The massacre at Rio Negro was only one tragic affair that took place during a 36-year conflict in which 200,000 died, mostly unarmed civilians. But the incidents leading up to the massacre are well documented by the Catholic Church, by a UN-sponsored Truth Commission, and by a historian working with the forensic anthropology team that exhumed bodies buried on an unflooded rise. The dam is a starting point for all, as the team's report concludes: "In Rio Negro, the conflicts between the civilian population and INDE were the principal problem in a series of events, a kind of detonator, which above all served to accuse all in the village of being guerrillas and thus to legitimize the killings." Or as Nicolas Chen put it, "We asked for our rights, and they thought that was subversive."

Early this year I went to a session of a Coban court, which was meeting to determine the sentence for three men found guilty of participating in the massacre. They were civil patrollers, the only people ever brought to trial in the case. A military attorney argued for them as their wives sat in a front row, wrapped in huipiles and skirts woven in the tight, dizzy blue lightning patterns of the Achi. The rest of the rows were packed with other Achi, massacre survivors who had gone to market that day in 1982 or otherwise escaped, who had lost family members and had now come to court to see some justice done.

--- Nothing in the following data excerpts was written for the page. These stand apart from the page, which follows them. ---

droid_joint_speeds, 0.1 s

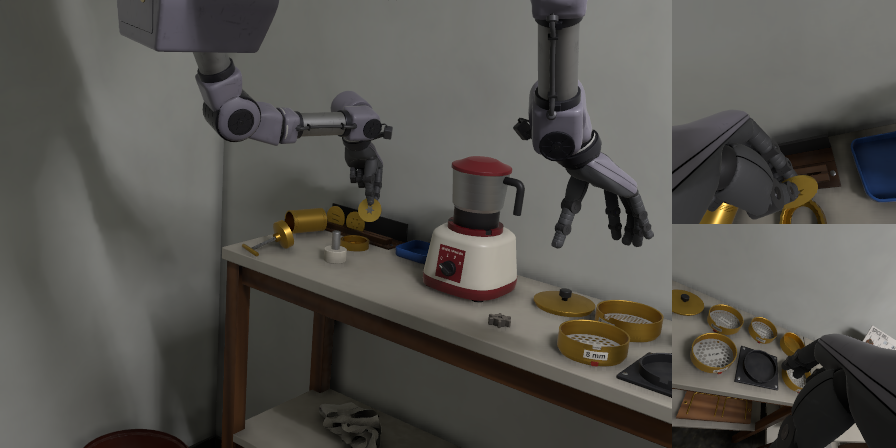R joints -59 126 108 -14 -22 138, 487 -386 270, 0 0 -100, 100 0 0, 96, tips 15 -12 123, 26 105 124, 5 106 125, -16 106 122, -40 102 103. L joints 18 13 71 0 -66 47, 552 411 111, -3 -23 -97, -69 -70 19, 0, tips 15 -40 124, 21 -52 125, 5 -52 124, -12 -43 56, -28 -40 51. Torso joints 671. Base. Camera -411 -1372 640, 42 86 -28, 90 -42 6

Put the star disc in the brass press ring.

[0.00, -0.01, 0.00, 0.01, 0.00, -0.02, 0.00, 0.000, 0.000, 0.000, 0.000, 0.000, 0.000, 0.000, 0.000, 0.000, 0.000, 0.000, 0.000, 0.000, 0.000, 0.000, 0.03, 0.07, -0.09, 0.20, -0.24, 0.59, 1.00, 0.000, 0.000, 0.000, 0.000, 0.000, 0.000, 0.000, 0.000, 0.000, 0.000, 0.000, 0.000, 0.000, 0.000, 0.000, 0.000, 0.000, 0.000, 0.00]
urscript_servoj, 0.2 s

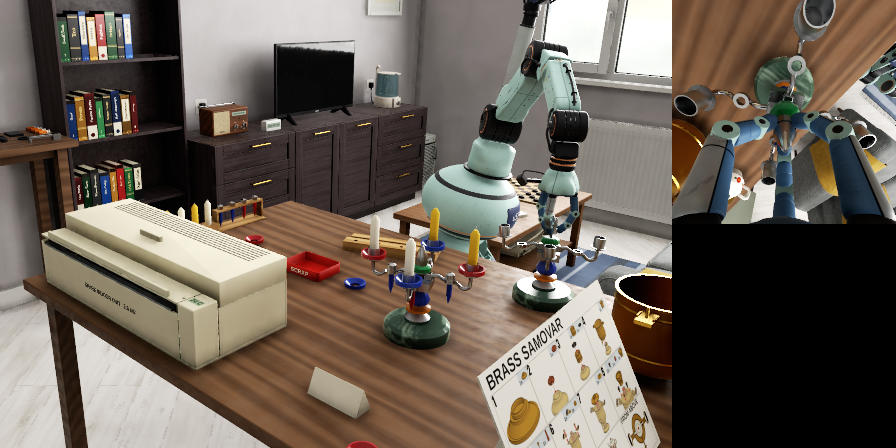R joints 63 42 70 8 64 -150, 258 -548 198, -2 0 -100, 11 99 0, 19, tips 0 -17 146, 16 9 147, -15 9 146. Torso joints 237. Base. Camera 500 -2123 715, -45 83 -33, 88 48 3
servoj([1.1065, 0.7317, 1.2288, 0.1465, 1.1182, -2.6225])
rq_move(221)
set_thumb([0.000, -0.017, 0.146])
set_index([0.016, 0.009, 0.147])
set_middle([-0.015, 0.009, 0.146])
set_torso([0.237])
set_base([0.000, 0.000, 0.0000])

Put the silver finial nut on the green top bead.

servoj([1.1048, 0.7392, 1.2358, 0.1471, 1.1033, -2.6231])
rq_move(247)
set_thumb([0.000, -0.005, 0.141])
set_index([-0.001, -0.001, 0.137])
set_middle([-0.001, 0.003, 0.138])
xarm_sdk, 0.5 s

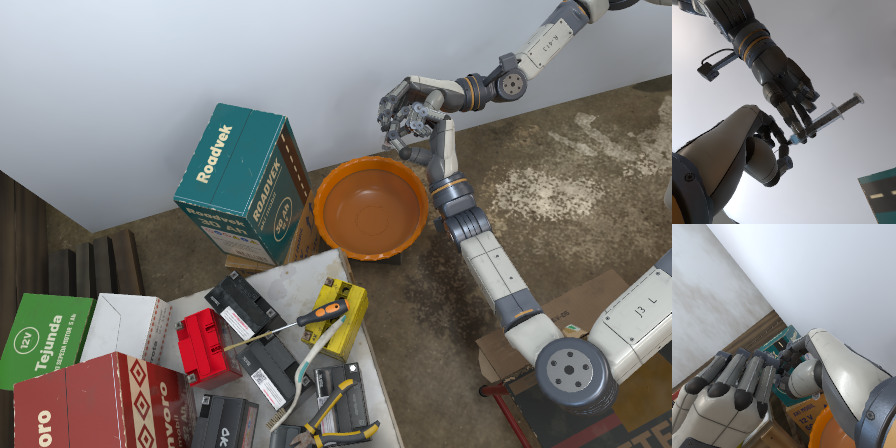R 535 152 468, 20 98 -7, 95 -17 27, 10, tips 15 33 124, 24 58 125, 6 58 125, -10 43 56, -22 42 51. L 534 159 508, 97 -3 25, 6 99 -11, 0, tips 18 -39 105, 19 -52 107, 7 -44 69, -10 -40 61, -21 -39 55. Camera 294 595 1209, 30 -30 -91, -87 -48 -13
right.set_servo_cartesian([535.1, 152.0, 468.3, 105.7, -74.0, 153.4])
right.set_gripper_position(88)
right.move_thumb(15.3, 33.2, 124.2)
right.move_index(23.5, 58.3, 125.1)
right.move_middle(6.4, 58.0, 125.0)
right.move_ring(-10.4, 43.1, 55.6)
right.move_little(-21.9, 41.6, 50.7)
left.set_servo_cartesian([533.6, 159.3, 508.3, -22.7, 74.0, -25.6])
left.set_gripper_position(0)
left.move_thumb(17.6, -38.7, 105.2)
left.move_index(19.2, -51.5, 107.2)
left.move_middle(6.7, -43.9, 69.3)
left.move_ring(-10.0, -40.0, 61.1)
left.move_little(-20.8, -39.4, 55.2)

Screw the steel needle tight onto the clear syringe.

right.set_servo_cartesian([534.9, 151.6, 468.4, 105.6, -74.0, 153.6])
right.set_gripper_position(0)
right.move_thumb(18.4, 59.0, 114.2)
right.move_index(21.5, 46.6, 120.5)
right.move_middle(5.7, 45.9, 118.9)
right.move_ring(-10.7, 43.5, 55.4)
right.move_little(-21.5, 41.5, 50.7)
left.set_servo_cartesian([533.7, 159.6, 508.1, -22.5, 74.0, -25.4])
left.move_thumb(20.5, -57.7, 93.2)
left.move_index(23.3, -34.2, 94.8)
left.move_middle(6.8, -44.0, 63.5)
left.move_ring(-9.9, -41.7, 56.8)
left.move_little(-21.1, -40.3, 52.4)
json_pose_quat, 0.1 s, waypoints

A few stone-faced young men and women, who had been children at the time, were there too. After the patrollers killed their parents, some of the men took the children to work in their homes-grotesque, unofficial adoptions. One quiet young man, Jesus Tecu Osorio, who had watched one of the patrollers slay his toddler brother by smashing his head against a rock and who had then grown up in the man's household told me he had no mixed emotions, but wished for a death sentence. The chief magistrate said she would reveal the sentence in eight days.

"We believe it was INDE that gave the order," said a voice in the dark that night. We were in a place called Pacux, eight hours' walk from the site of their drowned village. The climate and landscape-no forest, no river, no canyons-were so different from the old Rio Negro you might well have been on a different planet. Residents had gathered on a grassy mound at the edge of the crowded clutch of houses they occupied now, outside the highland town of Rabinal, eager to speak to a visitor.

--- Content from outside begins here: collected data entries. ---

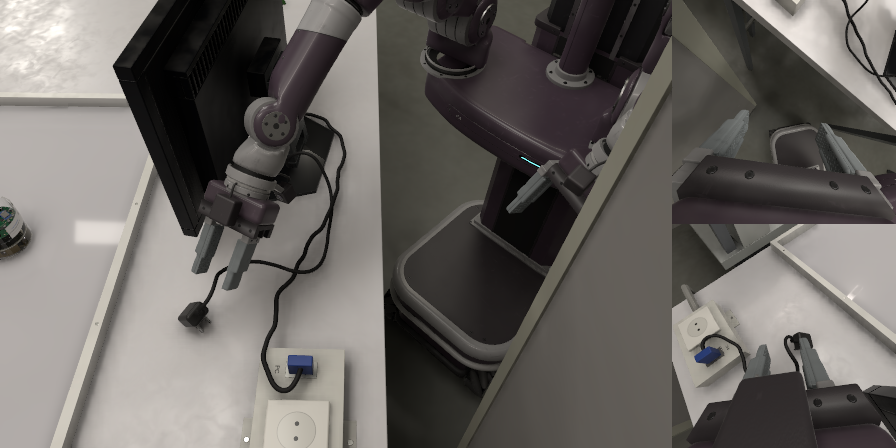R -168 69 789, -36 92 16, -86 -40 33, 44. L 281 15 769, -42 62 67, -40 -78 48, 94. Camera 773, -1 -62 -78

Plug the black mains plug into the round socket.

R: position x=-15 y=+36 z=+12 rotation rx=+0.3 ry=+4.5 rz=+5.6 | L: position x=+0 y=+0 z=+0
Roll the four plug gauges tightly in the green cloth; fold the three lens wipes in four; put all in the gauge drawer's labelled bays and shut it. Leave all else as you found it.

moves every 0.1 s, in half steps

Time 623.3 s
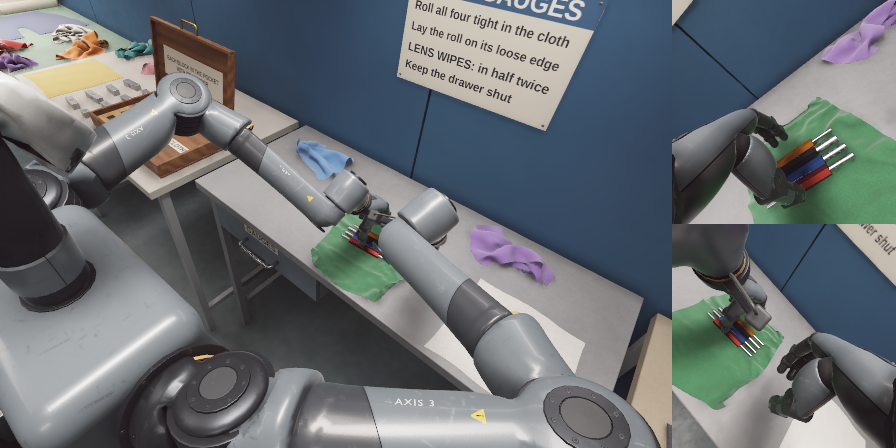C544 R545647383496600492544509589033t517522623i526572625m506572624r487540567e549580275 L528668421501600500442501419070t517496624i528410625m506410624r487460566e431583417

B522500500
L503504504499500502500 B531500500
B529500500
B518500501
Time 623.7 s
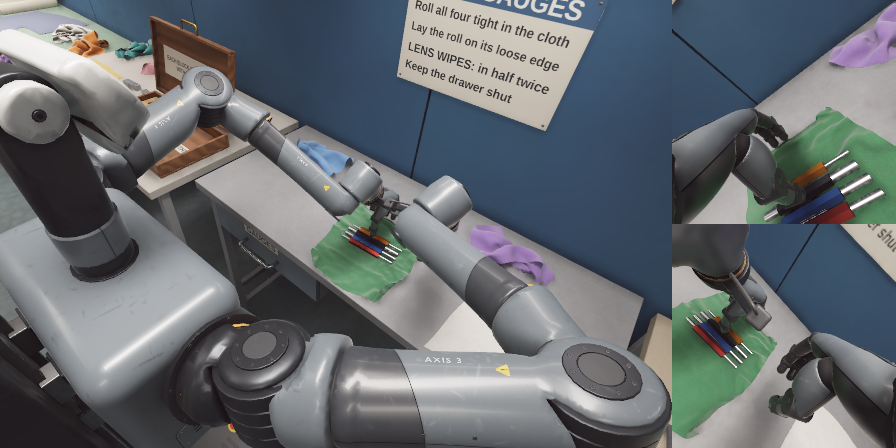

They too were environmental refugees, "too poor to flee any farther than here," said one man with a bitter laugh. In a few days the judge would announce the sentence for the three patrollers: 50 years in prison. But no authorities are ever likely to be brought to court in the case, and the men and women on the grass, it seemed, wanted instead this night to remember Rio Negro. One after another spoke of the river that gave them life and market products, and the trees-jocote, mango, lemon, orange.

Above our heads dim streetlights sputtered, then died out. The darkness was a bitter irony for a people whose lives had changed forever so electricity, as one said, "might happen somewhere else." They would live out their existence in a wretched place now, where work was scarce, firewood two hours away, and a military garrison so close you could hear the soldiers' radios in the still night. "It was the dam that put us here," said one elderly woman. She spoke in Achi, but used the Spanish word, presa, for "dam," because the word does not exist in their language.